---
title: "Claude Vision API: Analyzing Images and Documents at Scale"
description: "Complete guide to using Claude's vision capabilities for image analysis, document processing, and OCR at scale. Covers image formats, multi-image analysis, PDF processing, prompt engineering for vision tasks, and cost optimization."
canonical: https://callsphere.ai/blog/claude-vision-api-documents-at-scale
category: "Agentic AI"
tags: ["Claude Vision", "Image Analysis", "Document Processing", "OCR", "Claude API", "Anthropic"]
author: "CallSphere Team"
published: 2026-01-30T00:00:00.000Z
updated: 2026-06-05T02:44:18.475Z
---

# Claude Vision API: Analyzing Images and Documents at Scale

> Complete guide to using Claude's vision capabilities for image analysis, document processing, and OCR at scale. Covers image formats, multi-image analysis, PDF processing, prompt engineering for vision tasks, and cost optimization.

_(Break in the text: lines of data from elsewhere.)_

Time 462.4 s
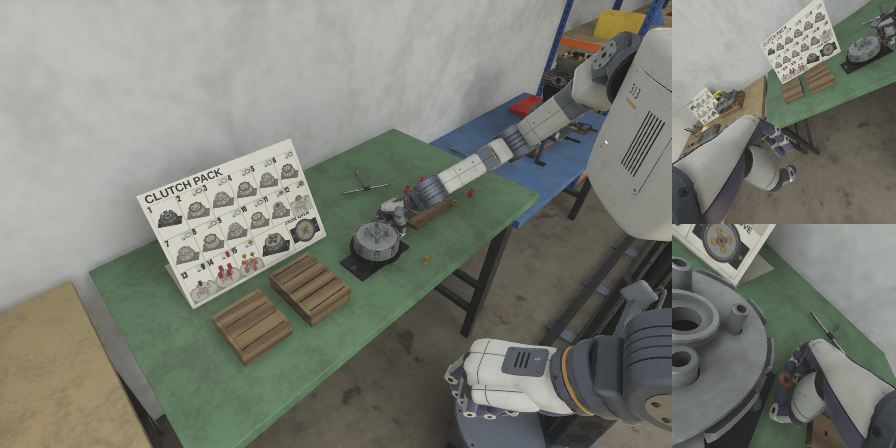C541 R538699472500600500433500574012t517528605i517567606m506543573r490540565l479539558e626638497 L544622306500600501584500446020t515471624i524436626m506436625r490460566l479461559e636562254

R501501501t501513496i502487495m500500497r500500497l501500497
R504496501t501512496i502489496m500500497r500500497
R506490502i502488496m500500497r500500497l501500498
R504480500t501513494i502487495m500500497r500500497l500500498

## Claude's Vision Capabilities

Claude can process images alongside text, enabling a wide range of applications: document OCR, chart analysis, UI screenshot review, product image classification, medical image triage, and more. Vision is available across all Claude models (Opus, Sonnet, Haiku) with the same API interface.

Unlike dedicated OCR tools or computer vision models that only extract specific features, Claude understands images holistically. It can read text, interpret charts, describe visual layouts, identify objects, and reason about relationships between visual elements -- all in a single API call.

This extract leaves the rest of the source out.